The report uses the term 'exchange tokens' to refer to cryptocurrencies that are "used as a means of exchange or for investment".

"The proposed prohibition would not cover derivatives referencing cryptoassets that qualify as securities, however CFDs on securities would remain subject to ESMA’s temporary restrictions and any future FCA proposals to implement permanent measures in relation to CFDs," the report said.

"To ensure that the integrity of these regulated markets is maintained, the FCA will not authorise or approve the listing of a transferable security or a fund that references exchange tokens (for example, exchange-traded funds) unless it has confidence in the integrity of the underlying market and that other regulatory criteria for funds authorisation are met. Before listing any securities with cryptoassets as the underlying asset, the FCA will need to be satisfied that granting the listing would not be detrimental to investors’ interests. To date, the FCA has not approved the listing of any exchange-traded products with exchange tokens as the underlying asset," it said.

The Taskforce said that the government will consult "in early 2019" to "further explore whether and how exchange tokens and related firms such as exchanges and wallet providers could be regulated effectively" should the measures outlined in the report "not adequately address all relevant risks".

A further consultation in early 2019 will also look at whether new regulations on ICOs are needed, the report said.

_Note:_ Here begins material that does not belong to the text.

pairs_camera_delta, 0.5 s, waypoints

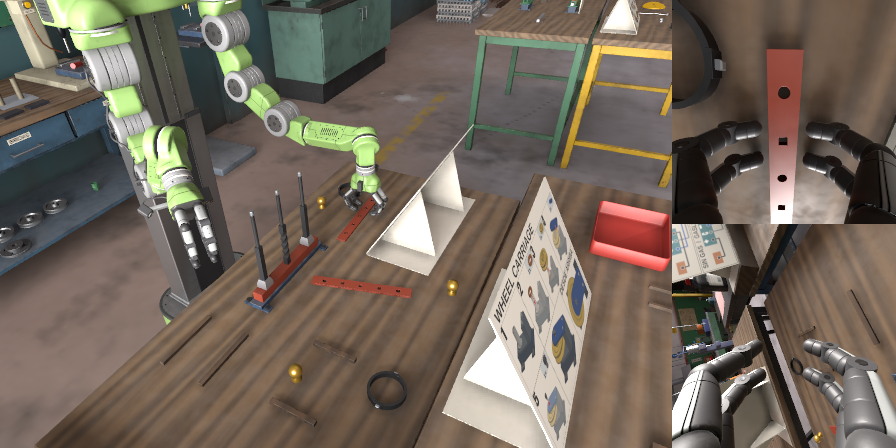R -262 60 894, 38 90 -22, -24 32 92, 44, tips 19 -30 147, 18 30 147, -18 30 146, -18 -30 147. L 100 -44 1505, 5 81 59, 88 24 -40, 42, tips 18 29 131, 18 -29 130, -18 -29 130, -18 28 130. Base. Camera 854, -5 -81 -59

It said: "Should the issuance of cryptoassets through ICOs or another distribution mechanism prove to have benefits in the future (for example, as a means of capital raising), consistent application of regulation will also enable legitimate activity to thrive in the UK. The government will issue a consultation in early 2019 to further explore with the industry whether there are examples of such cryptoassets on the UK market and, if so, whether an extension of the regulatory perimeter is required. Subject to the outcomes of this consultation, the government stands ready to legislate to redefine and expand the perimeter if necessary."